A mobile security research company called Lookout has discovered a new kind of Android adware that is extremely powerful and equally dangerous. The firm has disclosed its findings in a blog post and things do not look pretty for a considerable percentage of Android users who have used third-party marketplaces recently.
The people behind the malware take a popular app, repackage a part of it with malicious code and then release it in a third-party marketplace where they can infect thousands of users at once. The apps look completely legitimate and in most cases they perform in almost the same level as the original apps. The researchers found more than 20,000 samples of infected apps so the adware can be found virtually everywhere. It even exists in apps such as Twitter, Facebook and even a two-factor authentication app called Okta.
When the infected apps arrive in your system, they reconfigure themselves as system apps in order to get super-user permissions and gain access to pretty much everything in your system. Normally, Android apps are not allowed to read system files or go through passwords and the like but system apps have a far wider range of permissions so you can imagine what a malicious app can do with this kind of power. For now, the malware only bombards users with advertisements but they could easily be turned to serve other purposes if needed.

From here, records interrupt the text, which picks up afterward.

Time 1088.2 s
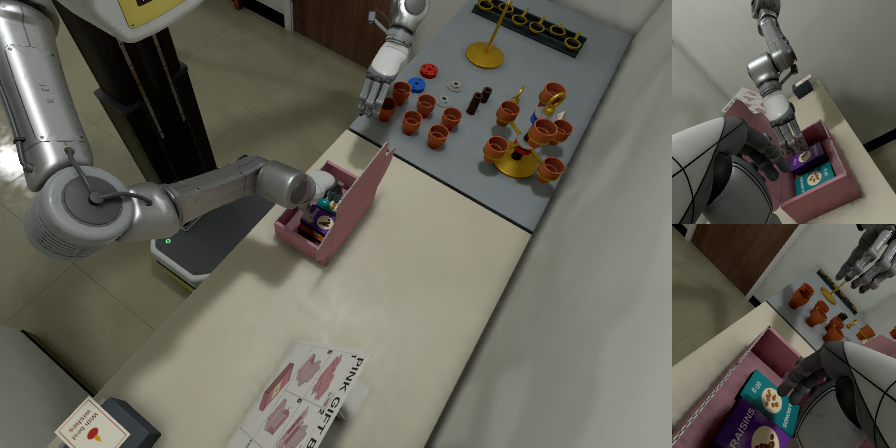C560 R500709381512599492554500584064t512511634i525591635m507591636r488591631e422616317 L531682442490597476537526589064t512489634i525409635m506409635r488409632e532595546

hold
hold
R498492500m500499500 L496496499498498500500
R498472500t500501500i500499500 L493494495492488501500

The researchers suggest that the attackers have created powerful malware that can infect your system in a variety of ways and even use multiple root exploits which can be tailored to specific devices. The worst part is that many of these exploits are publicly available as they are more commonly used by third-party developers in auto-rooting apps. Even though those apps ask the permission of users to do their thing, the exploits can easily be applied to a device without the user ever knowing about it.
The worst part of all this is that once the infected apps are inside your device, getting rid of them is not an easy process. Users who are familiar with ADB or flashing their phones can get rid of the infected system files or just start over but everyday users cannot do much as factory resets do nothing to solve the issue. Sticking to Google Play is the best possible solution as all of the infected apps come from third-party marketplaces so try to stay away from them for a while.